Although the bull incident was widely mentioned in the popular media, Delgado believed that his experiment with a female chimpanzee named Paddy was more significant. Paddy was fitted with a stimoceiver linked to a computer that detected the brain signal called a spindle which was emitted by her part of the brain called the amygdala. When the spindle was recognized, the stimoceiver sent a signal to the central gray area of Paddy's brain, producing an 'aversive reaction'. In this case, the aversive reaction was an unpleasant or painful feeling.
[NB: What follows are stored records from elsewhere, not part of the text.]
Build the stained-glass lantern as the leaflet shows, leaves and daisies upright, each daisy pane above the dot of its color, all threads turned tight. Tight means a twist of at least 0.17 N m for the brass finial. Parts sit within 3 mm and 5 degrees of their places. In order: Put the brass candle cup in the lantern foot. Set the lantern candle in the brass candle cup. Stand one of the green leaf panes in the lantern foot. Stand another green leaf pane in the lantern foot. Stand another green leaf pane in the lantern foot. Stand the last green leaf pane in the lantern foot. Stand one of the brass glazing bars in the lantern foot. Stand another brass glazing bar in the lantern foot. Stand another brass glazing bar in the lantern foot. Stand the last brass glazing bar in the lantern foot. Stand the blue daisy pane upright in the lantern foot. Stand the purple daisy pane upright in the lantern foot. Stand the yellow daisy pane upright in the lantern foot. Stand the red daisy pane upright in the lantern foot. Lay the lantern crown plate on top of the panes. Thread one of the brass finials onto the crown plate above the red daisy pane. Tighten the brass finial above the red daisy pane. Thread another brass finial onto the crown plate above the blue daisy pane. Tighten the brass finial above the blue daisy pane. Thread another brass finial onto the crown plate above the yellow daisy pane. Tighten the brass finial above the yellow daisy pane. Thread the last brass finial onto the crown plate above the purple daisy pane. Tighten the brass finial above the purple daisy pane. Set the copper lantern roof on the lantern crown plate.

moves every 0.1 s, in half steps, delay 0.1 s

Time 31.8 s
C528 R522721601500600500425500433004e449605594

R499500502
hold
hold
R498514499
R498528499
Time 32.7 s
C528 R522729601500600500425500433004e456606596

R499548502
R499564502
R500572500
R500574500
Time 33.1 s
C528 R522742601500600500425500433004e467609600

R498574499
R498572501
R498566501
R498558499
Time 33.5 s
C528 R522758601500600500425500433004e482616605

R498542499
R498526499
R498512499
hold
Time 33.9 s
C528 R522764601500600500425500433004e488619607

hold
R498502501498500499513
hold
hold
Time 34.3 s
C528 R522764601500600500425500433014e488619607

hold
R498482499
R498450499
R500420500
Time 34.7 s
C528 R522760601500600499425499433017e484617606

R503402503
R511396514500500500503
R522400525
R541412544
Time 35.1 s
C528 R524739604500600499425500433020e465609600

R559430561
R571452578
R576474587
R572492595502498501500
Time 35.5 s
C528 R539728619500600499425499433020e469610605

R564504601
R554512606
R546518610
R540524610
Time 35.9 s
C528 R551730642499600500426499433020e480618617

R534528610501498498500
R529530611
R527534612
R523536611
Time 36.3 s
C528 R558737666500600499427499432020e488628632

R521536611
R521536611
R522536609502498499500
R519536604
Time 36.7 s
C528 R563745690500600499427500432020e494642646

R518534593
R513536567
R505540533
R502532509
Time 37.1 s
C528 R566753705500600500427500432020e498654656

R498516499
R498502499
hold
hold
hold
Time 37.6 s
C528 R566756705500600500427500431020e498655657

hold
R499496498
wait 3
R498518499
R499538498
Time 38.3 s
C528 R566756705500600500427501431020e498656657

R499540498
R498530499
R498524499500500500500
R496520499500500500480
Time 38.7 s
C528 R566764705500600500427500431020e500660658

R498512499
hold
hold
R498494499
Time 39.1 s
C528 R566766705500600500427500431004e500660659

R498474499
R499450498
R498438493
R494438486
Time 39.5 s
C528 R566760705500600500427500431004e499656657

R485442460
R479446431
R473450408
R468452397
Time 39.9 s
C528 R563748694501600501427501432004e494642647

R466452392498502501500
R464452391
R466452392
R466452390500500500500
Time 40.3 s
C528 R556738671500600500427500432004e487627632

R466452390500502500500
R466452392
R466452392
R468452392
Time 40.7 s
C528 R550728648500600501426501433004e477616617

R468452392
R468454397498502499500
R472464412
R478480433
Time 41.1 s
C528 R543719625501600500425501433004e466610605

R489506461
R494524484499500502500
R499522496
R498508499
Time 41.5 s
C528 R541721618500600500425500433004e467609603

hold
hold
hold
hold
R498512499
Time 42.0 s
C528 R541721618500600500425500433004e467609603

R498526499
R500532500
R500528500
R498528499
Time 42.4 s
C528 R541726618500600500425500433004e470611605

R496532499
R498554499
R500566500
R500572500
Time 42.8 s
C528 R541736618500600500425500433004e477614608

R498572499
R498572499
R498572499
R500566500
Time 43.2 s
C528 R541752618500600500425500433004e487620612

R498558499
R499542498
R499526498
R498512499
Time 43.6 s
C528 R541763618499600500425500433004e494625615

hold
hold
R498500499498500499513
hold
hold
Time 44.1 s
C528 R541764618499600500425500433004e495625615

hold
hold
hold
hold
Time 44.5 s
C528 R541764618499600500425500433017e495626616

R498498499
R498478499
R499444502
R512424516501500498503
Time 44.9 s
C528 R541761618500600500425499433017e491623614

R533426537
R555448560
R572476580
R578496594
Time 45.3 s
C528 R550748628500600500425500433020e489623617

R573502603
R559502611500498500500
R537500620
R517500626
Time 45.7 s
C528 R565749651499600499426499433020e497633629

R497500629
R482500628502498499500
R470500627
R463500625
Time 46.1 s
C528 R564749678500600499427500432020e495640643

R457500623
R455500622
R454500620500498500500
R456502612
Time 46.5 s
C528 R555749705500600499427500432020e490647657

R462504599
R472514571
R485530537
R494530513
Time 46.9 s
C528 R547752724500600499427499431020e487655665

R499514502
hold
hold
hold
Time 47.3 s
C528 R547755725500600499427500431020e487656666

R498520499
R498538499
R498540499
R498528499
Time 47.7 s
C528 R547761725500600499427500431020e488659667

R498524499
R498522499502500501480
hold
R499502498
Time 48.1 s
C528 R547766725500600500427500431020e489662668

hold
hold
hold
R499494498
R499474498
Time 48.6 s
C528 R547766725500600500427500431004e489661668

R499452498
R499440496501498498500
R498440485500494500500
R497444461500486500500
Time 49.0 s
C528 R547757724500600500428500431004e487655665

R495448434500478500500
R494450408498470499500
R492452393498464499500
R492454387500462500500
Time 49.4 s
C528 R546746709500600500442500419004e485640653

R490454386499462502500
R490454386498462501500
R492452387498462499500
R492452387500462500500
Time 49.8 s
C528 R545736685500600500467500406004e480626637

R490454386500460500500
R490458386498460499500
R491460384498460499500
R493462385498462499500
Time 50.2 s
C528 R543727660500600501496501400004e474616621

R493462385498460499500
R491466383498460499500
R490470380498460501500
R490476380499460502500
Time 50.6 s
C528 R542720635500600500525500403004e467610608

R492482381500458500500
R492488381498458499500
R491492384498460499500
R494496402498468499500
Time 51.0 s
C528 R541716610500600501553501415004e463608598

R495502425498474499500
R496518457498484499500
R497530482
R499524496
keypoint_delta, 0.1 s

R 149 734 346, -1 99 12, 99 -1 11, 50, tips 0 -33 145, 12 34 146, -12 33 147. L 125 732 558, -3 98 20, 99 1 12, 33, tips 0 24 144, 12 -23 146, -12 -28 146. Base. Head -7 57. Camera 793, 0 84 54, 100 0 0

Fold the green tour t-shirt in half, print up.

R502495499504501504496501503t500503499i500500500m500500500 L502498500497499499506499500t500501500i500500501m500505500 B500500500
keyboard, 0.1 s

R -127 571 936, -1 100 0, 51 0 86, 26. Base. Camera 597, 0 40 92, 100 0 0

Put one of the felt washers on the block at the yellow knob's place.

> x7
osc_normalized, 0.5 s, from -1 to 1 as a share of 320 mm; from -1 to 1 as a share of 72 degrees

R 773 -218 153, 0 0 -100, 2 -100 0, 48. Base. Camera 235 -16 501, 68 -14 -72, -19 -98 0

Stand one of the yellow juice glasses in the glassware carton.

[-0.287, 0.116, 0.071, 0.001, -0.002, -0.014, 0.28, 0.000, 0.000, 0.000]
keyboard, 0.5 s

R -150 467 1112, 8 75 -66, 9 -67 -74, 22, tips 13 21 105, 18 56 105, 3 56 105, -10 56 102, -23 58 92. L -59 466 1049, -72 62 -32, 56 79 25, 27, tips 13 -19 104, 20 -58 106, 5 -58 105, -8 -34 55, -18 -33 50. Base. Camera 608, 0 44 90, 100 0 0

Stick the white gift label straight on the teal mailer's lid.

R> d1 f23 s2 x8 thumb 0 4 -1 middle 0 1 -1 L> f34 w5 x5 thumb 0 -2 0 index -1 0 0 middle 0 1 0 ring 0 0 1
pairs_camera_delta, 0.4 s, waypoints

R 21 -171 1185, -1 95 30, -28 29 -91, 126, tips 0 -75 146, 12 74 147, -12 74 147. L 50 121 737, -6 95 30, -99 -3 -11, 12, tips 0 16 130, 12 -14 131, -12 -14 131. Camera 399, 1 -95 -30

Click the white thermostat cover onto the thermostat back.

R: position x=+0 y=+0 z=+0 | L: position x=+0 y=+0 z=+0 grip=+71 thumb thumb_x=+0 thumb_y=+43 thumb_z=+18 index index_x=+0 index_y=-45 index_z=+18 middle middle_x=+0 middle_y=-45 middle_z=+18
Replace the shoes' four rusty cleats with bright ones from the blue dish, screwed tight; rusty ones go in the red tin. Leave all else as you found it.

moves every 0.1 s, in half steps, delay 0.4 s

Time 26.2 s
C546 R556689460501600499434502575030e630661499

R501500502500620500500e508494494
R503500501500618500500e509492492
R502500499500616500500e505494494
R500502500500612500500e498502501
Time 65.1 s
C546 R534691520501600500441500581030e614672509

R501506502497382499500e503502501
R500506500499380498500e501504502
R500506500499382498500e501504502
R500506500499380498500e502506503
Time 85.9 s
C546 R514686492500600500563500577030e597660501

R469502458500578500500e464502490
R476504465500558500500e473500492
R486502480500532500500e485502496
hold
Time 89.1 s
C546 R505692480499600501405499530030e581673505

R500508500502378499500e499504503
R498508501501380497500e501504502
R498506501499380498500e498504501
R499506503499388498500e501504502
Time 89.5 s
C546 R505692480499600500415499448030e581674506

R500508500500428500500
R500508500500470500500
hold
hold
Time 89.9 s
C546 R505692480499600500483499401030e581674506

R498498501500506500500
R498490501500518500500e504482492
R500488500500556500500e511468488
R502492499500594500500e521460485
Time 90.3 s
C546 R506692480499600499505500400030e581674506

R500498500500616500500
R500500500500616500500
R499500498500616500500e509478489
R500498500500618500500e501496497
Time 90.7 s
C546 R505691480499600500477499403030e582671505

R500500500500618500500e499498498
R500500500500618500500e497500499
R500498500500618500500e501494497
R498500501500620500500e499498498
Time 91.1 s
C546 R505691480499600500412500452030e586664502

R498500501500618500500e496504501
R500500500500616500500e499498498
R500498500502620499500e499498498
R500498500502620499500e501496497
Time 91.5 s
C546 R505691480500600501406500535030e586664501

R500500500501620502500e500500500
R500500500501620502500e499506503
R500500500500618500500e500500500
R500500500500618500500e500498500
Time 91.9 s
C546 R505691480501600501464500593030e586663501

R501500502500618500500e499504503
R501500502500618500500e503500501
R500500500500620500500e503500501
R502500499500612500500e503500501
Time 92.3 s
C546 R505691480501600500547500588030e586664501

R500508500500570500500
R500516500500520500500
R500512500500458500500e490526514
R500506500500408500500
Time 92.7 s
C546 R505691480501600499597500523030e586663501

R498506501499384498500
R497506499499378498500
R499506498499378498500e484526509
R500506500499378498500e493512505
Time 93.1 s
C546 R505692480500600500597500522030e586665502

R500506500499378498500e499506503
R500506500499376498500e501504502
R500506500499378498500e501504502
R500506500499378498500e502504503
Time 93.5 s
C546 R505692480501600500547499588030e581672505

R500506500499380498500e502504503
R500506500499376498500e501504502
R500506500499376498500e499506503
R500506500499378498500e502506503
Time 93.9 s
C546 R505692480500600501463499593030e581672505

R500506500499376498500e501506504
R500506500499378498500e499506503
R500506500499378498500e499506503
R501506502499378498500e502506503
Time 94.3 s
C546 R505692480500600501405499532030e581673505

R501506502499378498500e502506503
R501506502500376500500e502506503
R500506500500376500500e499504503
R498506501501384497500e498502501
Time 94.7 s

The result of the aversive reaction to the stimulus was a negative feedback to the brain.[13] Within hours her brain was producing fewer spindles as a result of the negative feedback.[14] As a result, Paddy became “quieter, less attentive and less motivated during behavioral testing”. Although Paddy's reaction was not exactly ideal, Delgado hypothesized that the method used on Paddy could be used on others to stop panic attacks, seizures, and other disorders controlled by certain signals within the brain.[15]